Fashion Revolution celebrates the progress made in the Bangladesh Ready-made Garment (RMG) sector by the Accord. The International Accord on Fire and Building Safety was the first legally-binding brand agreement on worker health and safety in the fashion industry and is the most important agreement to keep garment workers safe to date. This year, the organization pays tribute to the joint efforts of all Accord stakeholders who have significantly contributed to safer workplaces for over 2 million garment factory workers in Bangladesh, including the Bangladeshi trade unions representing garment workers, alongside Global Union Federations and labour rights groups. It welcomes the introduction of the Pakistan Accord and would like to see the adoption and success of the International Accord replicated in all garment producing countries.

Fashion Revolution believes there is no sustainable fashion without fair pay which is why it launched Good Clothes, Fair Pay as part of a wider coalition last July. The Good Clothes Fair Pay campaign demands living wage legislation at EU level for garment workers worldwide.

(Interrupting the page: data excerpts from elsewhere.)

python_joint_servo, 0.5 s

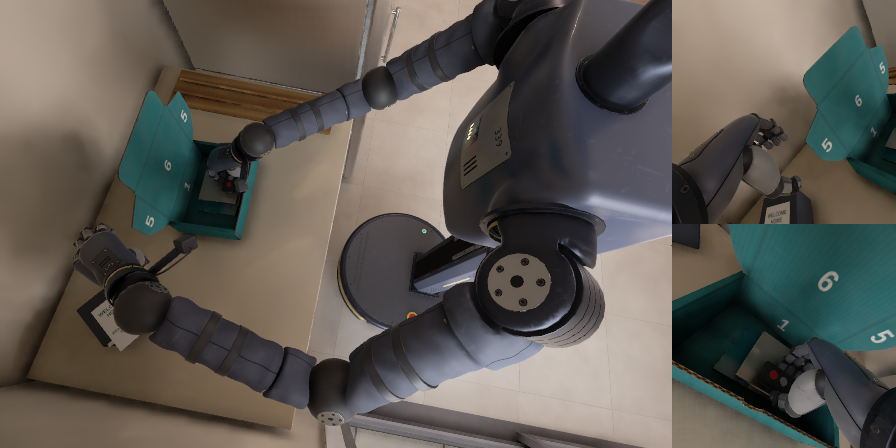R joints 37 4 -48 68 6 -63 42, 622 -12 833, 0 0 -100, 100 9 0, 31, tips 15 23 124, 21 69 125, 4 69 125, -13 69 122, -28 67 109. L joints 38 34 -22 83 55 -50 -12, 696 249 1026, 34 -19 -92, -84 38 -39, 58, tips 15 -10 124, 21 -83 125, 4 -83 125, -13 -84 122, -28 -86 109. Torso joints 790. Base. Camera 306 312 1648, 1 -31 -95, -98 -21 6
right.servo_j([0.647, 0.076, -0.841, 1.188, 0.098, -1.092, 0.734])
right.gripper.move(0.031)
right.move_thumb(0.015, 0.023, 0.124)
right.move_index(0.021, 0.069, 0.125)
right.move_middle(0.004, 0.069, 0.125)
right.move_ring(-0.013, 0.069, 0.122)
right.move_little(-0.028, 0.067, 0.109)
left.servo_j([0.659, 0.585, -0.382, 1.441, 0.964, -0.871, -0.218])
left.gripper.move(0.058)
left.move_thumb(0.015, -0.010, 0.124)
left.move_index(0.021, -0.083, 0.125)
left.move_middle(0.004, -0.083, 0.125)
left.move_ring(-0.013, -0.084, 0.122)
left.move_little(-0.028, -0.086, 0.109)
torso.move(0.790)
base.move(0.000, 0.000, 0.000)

The annual Fashion Transparency Index, first launched in 2017, is one tool that Fashion Revolution has developed to help bring about systemic change in the industry through research, education and advocacy. The index ranks brands and retailers for their disclosures about policies, practices, impacts and progress. Since 2016 this index has influenced brands to disclose details on their supply chains and business practices. In 2022, 48% of 250 brands reviewed disclose their first tier manufacturing lists but only 4% of brands are disclosing whether their garment workers earn a living wage.